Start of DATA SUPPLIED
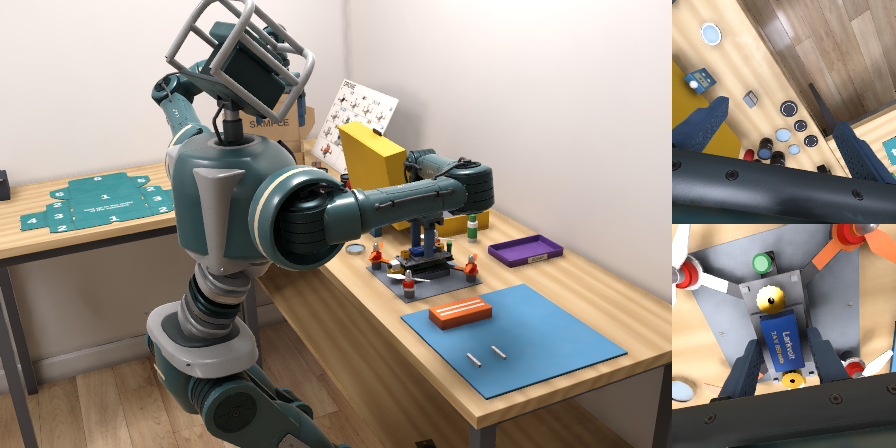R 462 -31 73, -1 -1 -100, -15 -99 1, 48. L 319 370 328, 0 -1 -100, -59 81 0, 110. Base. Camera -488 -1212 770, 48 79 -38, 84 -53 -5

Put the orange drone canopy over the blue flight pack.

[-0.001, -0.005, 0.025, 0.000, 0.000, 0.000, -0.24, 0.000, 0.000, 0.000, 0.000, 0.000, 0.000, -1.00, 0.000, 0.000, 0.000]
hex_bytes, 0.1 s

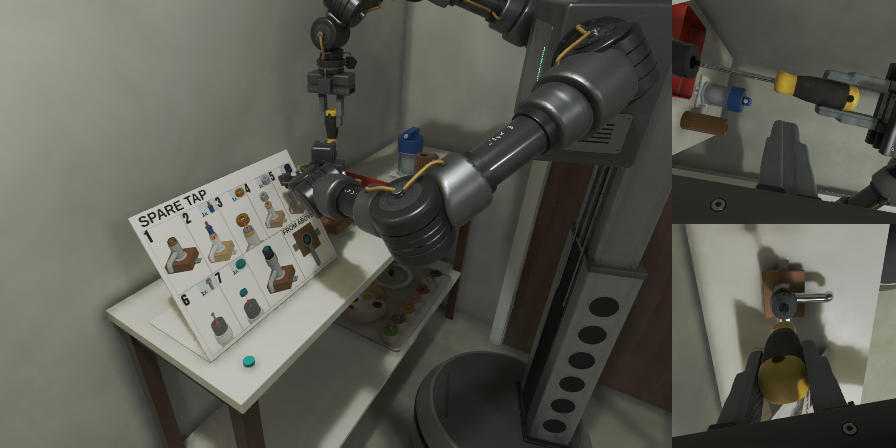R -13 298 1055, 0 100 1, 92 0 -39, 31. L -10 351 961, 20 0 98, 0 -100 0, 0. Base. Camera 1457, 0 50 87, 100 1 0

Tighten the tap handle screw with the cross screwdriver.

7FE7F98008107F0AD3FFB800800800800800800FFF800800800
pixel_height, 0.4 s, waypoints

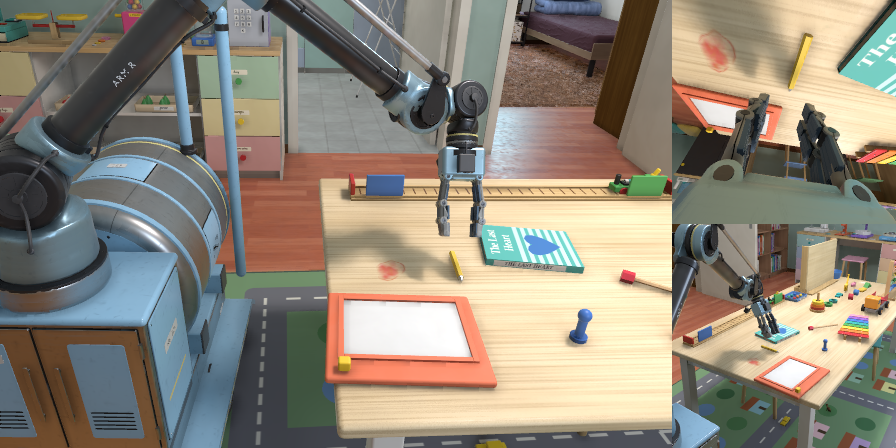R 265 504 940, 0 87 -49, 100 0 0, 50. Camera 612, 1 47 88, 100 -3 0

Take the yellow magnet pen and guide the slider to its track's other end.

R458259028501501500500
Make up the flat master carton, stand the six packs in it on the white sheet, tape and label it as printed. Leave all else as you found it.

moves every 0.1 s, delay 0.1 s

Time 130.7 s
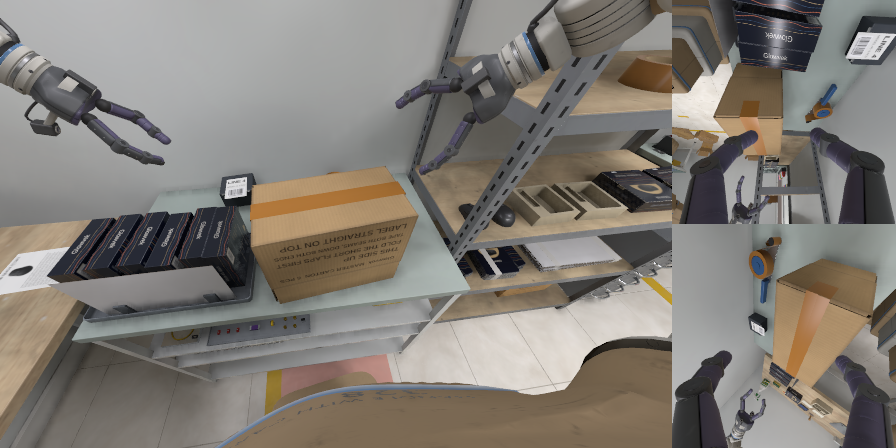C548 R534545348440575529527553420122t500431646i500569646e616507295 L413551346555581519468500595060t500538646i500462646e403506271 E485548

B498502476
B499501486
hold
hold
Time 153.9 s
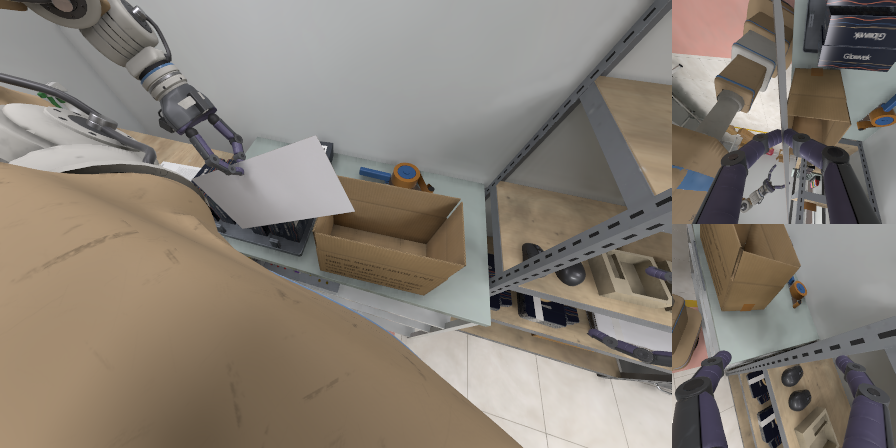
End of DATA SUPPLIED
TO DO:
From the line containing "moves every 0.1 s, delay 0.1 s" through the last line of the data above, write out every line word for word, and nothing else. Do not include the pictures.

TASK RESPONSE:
moves every 0.1 s, delay 0.1 s

Time 130.7 s
C548 R534545348440575529527553420122t500431646i500569646e616507295 L413551346555581519468500595060t500538646i500462646e403506271 E485548

B498502476
B499501486
hold
hold
Time 153.9 s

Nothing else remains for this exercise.